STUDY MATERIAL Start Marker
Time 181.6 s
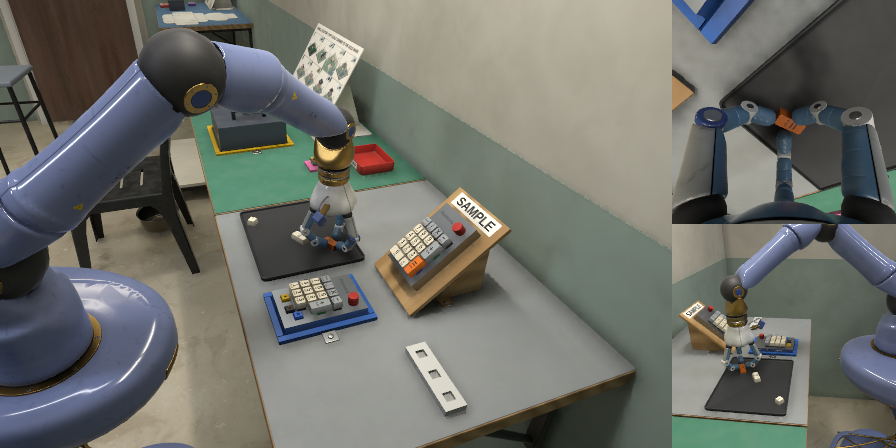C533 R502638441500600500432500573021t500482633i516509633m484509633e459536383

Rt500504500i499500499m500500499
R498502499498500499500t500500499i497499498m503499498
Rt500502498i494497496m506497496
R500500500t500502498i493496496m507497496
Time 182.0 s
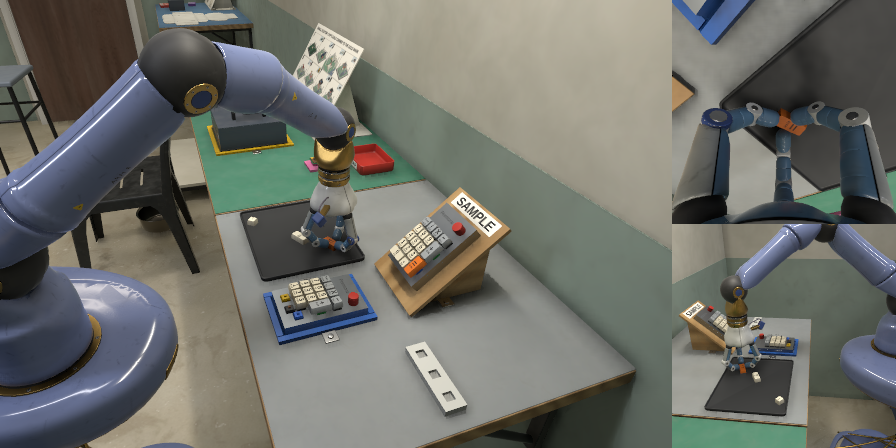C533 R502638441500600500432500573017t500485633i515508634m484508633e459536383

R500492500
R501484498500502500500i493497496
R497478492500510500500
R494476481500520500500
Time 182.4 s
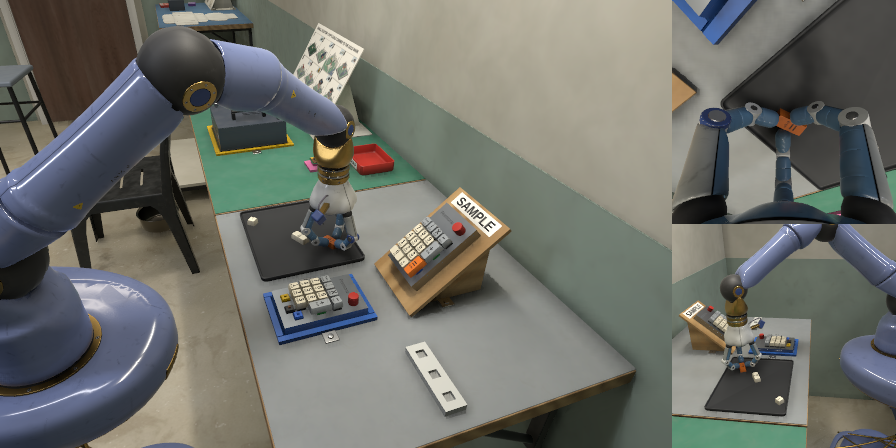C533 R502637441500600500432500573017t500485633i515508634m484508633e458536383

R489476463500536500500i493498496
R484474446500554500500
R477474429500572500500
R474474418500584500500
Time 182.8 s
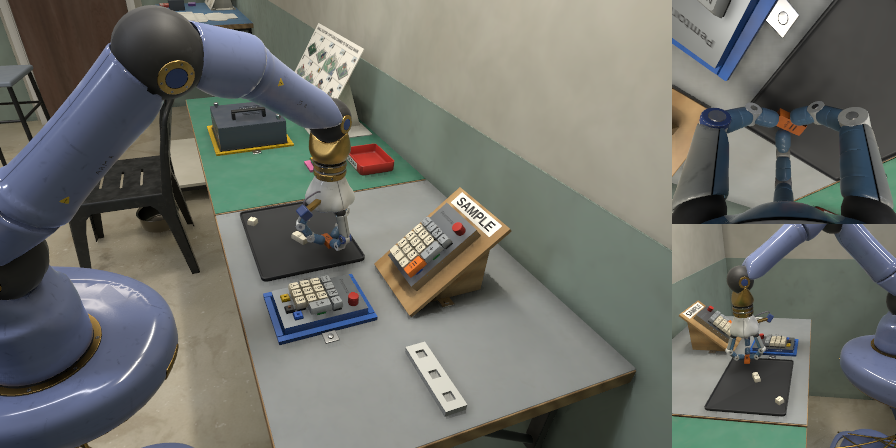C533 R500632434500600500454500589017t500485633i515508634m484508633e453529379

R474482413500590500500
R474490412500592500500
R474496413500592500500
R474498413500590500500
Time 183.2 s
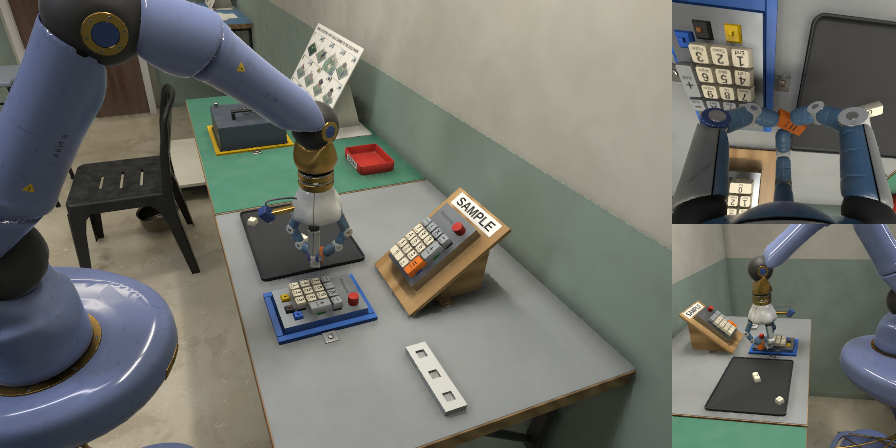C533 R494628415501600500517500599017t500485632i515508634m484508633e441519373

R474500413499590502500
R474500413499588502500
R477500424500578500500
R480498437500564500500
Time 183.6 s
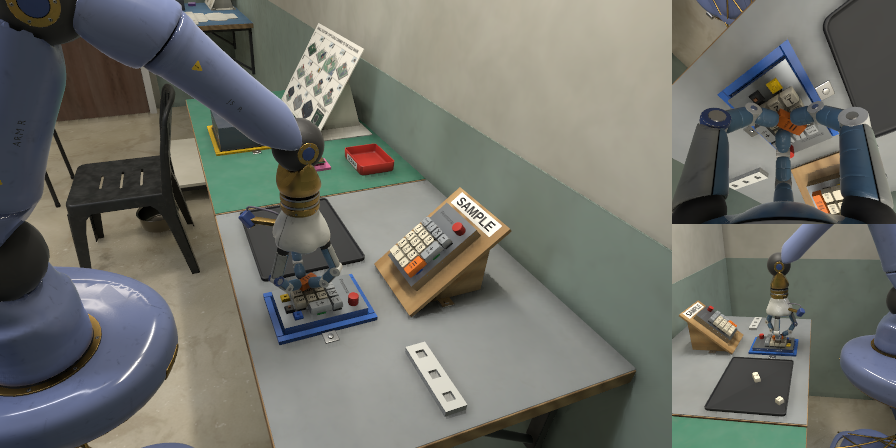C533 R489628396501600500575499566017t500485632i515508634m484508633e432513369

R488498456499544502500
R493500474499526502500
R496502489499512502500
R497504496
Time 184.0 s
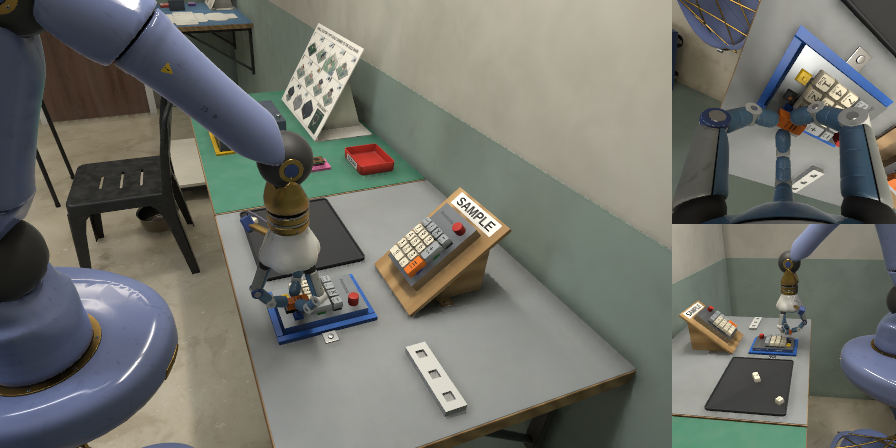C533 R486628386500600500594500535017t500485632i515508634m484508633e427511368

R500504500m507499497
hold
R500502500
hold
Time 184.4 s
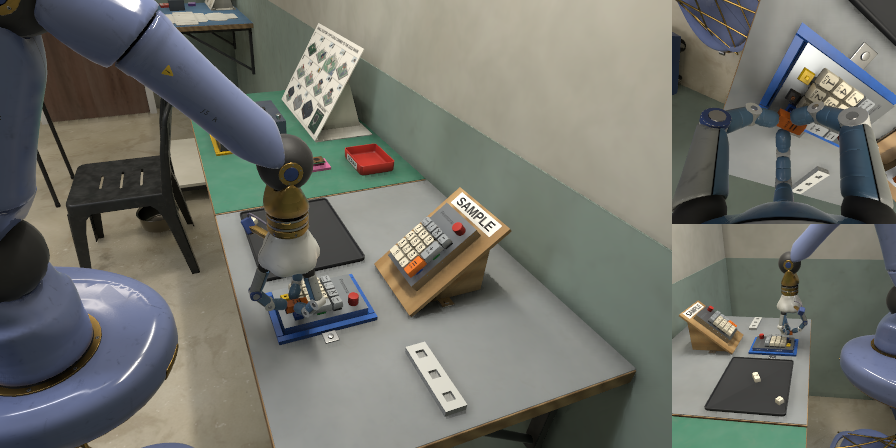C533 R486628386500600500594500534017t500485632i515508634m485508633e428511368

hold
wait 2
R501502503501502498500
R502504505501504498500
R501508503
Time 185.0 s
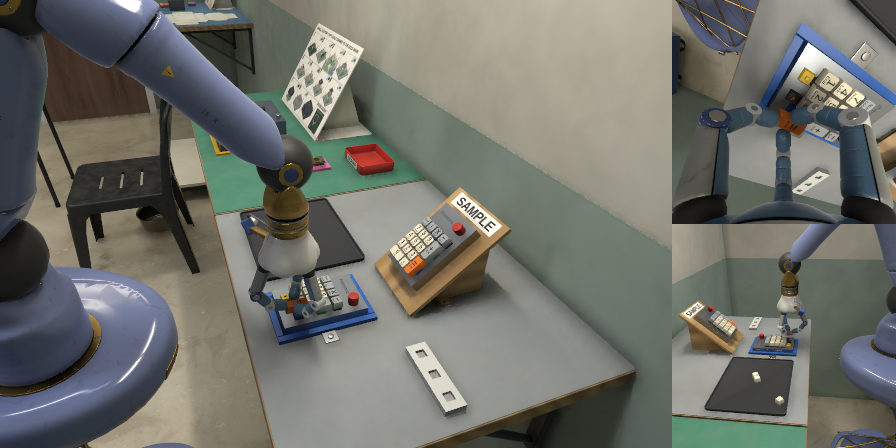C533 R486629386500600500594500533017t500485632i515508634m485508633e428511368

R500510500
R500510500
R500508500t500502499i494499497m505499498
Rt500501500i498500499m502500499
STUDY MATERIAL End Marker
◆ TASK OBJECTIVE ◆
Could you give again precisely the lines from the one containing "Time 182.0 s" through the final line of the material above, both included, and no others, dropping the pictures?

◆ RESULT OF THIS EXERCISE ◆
Time 182.0 s
C533 R502638441500600500432500573017t500485633i515508634m484508633e459536383

R500492500
R501484498500502500500i493497496
R497478492500510500500
R494476481500520500500
Time 182.4 s
C533 R502637441500600500432500573017t500485633i515508634m484508633e458536383

R489476463500536500500i493498496
R484474446500554500500
R477474429500572500500
R474474418500584500500
Time 182.8 s
C533 R500632434500600500454500589017t500485633i515508634m484508633e453529379

R474482413500590500500
R474490412500592500500
R474496413500592500500
R474498413500590500500
Time 183.2 s
C533 R494628415501600500517500599017t500485632i515508634m484508633e441519373

R474500413499590502500
R474500413499588502500
R477500424500578500500
R480498437500564500500
Time 183.6 s
C533 R489628396501600500575499566017t500485632i515508634m484508633e432513369

R488498456499544502500
R493500474499526502500
R496502489499512502500
R497504496
Time 184.0 s
C533 R486628386500600500594500535017t500485632i515508634m484508633e427511368

R500504500m507499497
hold
R500502500
hold
Time 184.4 s
C533 R486628386500600500594500534017t500485632i515508634m485508633e428511368

hold
wait 2
R501502503501502498500
R502504505501504498500
R501508503
Time 185.0 s
C533 R486629386500600500594500533017t500485632i515508634m485508633e428511368

R500510500
R500510500
R500508500t500502499i494499497m505499498
Rt500501500i498500499m502500499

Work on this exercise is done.